If you are considering an unpaid internship, please review the U.S. Department of Labor fact sheet on unpaid internships. The student, not the employer, has to be the primary beneficiary of the internship for an internship at a for-profit company to be unpaid. Otherwise, the intern would be considered an employee that is entitled to wages. The fact sheet identifies the factors that determine who is the primary beneficiary of the internship relationship.

What if I am offering an internship for credit?

It is the student's responsibility to decide if they want to get academic credit for an internship. The student will work with their department to fill out the required forms and ensure their internship meets the requirements to be awarded credit. Typically the internship must be related to the students' course of of study, students must work 45 hours per credit awarded, and the internship supervisor and student should agree on goals and learning outcomes for the internship.

The employer does not initiate this process, and internships for credit can be either paid or unpaid. Students seeking academic credit for their internship will work with their site supervisor to fill out the Internship Work Plan found on this Registrar webpage.

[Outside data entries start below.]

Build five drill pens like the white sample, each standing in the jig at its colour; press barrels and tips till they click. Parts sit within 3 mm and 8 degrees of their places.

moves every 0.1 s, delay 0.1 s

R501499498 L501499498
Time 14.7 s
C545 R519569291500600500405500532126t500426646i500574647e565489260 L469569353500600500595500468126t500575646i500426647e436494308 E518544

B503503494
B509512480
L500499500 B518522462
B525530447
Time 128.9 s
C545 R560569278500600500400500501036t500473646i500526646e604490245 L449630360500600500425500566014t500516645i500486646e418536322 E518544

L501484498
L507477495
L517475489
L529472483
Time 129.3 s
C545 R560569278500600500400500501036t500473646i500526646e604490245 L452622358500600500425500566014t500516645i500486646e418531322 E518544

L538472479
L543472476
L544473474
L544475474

Please note: At present, host sites and students involved in internships for academic credit requiring in-person work must complete an Assessment of Workplace Risk in addition to the Internship Work Plan. This policy is in place until further notice.

The Arizona Internship Council and Student Engagement & Career Development have partnered to develop guidance and support for instructors in implementing these changes for internship courses in particular. Please see COVID-19 Mitigation Plan & Internship Box folder for more information. Student Engagement & Career Development offers online professional skills content for instructor consideration in responding to the challenge of offering alternative educational experiences for required internship credit in the event that remote internships are not available to a student.